Solution structure and functional analysis of a frameshift-stimulating RNA pseudoknot from sugarcane yellow leaf virus

Abstract

Plant luteoviral RNA viruses employ -1 frameshifting for the production of P1 and P1-P2 fusion proteins important for viral replication. Luteoviral pseudoknots are characterized by three adenosines in the 3' side of loop L2 known to be important for maintaining frameshifting efficiency and pseudoknot stability. A proposed P1-P2 mRNA pseudoknot from sugarcane yellow leaf virus (ScYLV) was of interest since it contained two adenosine to cytidine substitutions in L2. Functional analysis shows that the in vitro frameshifting efficiency is greater (~15%) than any other luteoviral pseudoknot. The NMR-derived solution structure of the ScYLV RNA pseudoknot shows that C25 is looped out of the triplex structure and the 3' most L2 cytidine (C27) and A24 form cis Watson-Crick/sugar-edge interactions with C14 and C15 in stem S1, respectively. Thus, the ScYLV pseudoknot maintains a similar triple helical architecture as other luteoviral pseudoknots. Surprisingly, the frameshifting efficiency of the C27A ScYLV pseudoknot is decreased by ~8 fold relative to wild-type ScYLV. The solution structure of the C27A ScYLV RNA exhibits a global fold similar to the wild-type RNA; however, distinct hydrogen bonding interactions at the helical junction are observed.
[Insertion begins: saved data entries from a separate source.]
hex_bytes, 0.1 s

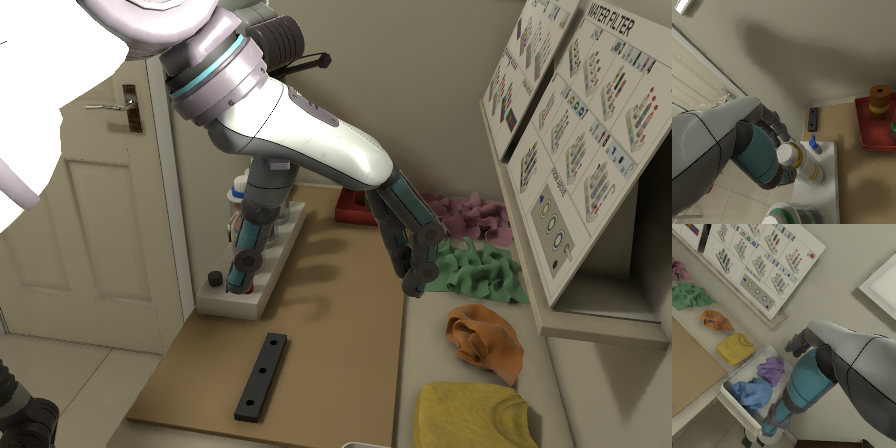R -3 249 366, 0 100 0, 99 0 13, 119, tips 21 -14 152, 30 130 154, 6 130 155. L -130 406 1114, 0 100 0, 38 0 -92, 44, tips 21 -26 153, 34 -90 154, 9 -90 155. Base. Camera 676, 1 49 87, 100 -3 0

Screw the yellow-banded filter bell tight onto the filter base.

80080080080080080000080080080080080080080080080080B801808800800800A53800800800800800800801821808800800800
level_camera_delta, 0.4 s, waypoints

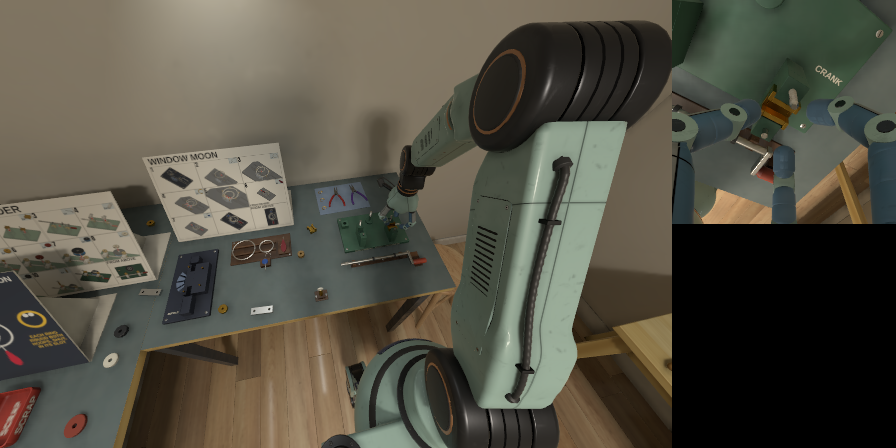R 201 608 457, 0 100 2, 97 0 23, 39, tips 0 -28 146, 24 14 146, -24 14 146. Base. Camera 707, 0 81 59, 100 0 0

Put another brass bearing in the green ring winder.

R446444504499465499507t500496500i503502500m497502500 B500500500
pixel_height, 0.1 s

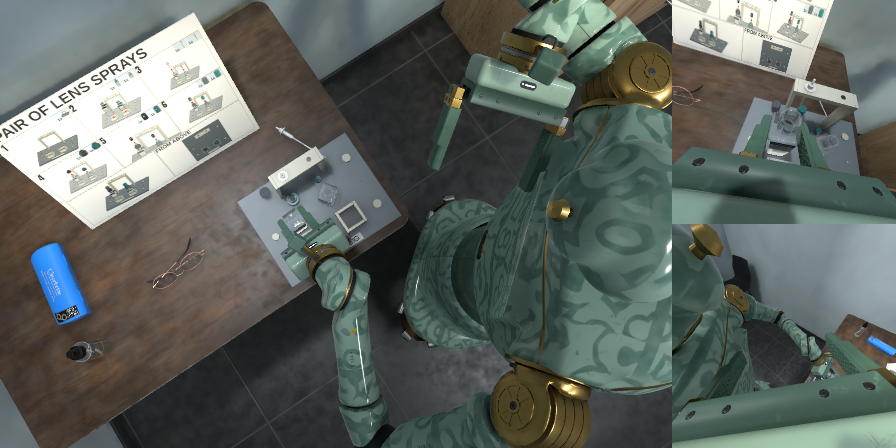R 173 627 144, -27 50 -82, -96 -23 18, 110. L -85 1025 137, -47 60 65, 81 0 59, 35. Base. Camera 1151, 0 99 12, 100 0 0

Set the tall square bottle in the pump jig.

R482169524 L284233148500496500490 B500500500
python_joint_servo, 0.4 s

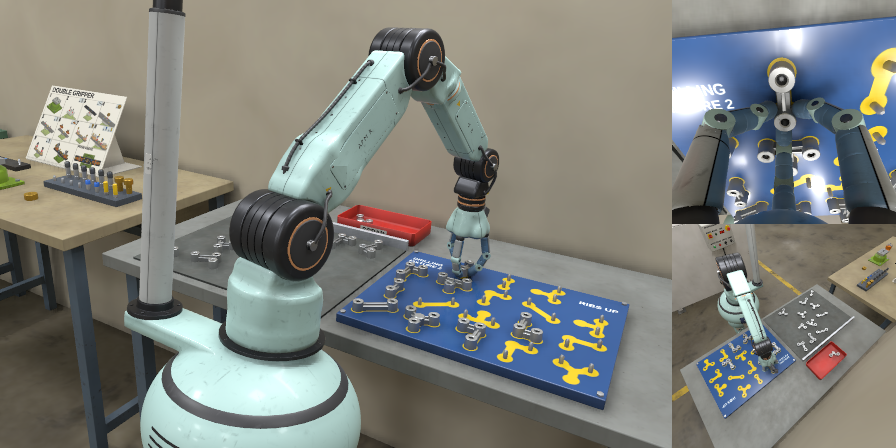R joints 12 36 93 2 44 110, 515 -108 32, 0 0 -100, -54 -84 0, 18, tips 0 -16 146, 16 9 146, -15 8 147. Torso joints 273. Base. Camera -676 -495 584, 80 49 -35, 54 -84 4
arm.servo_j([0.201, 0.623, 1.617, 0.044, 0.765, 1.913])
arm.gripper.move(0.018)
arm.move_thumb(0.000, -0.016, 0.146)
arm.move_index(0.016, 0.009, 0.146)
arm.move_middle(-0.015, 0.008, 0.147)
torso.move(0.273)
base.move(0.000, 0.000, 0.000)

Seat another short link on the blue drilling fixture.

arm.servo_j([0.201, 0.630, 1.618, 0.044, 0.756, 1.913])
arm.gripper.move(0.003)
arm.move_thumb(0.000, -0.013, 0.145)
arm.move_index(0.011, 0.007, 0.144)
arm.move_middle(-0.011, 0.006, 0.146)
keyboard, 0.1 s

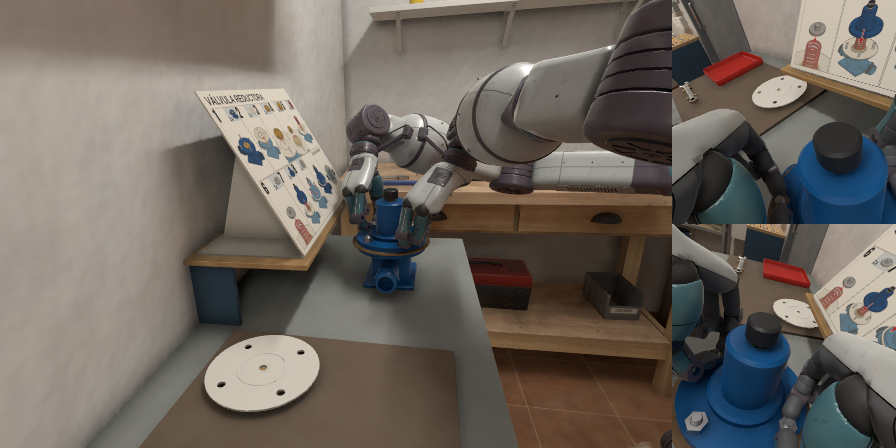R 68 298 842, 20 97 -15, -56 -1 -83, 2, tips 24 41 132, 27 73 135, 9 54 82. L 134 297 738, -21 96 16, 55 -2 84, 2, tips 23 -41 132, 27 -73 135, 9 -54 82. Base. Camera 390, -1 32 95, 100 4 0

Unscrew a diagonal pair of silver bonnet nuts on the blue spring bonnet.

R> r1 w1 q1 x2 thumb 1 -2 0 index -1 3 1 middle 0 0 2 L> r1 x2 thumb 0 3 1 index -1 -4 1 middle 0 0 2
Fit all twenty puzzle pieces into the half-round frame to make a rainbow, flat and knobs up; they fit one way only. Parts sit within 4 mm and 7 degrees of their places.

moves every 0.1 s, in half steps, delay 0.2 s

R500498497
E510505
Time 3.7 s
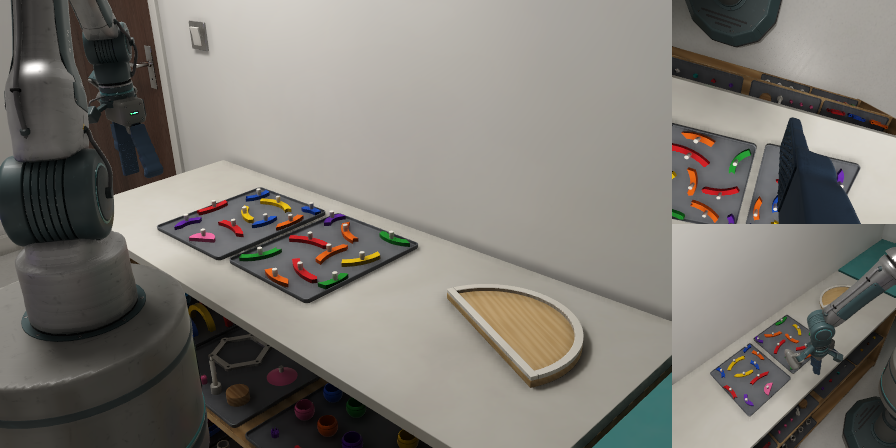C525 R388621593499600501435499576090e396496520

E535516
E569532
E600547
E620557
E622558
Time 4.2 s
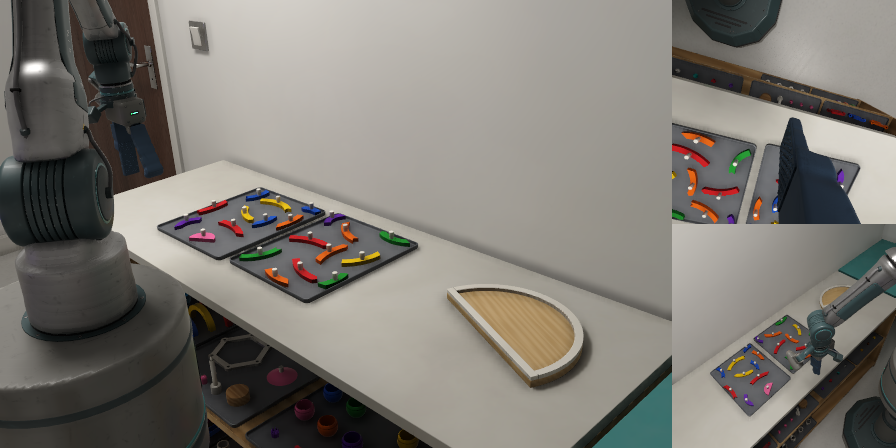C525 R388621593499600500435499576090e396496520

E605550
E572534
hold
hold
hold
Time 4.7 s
Specifically, C8+ in the C8+ major groove base triple moves ~2.3 relative to the accepting (G12-C28) base pair relative to the WT RNA. New NMR experiments have been developed and/or applied to confirm Watson-Crick base pairs and tertiary structural interactions in the PEMV-1 and ScYLV pseudoknots by direct observation of trans hydrogen bond scalar couplings. In addition, intrabase couplings in cytidine and adenosine have been measured, providing a valuable tool for the assignment of amino and N3/N1 resonances in RNA. Finally, thermodynamic analysis of the pairwise coupling between the major groove and minor groove tertiary structural hydrogen bonds at the helical junction have been investigated by monitoring the thermal unfolding of WT, dC14, C27A, and dC14/C27A RNAs as a function of pH. Favorable pairwise coupling characterized the WT ScYLV and BWYV RNAs, while unfavorable coupling characterized the poorly functional C27A ScYLV RNA. The implications of these structural, functional, and thermodynamic findings on the mechanism of frameshift stimulation is discussed.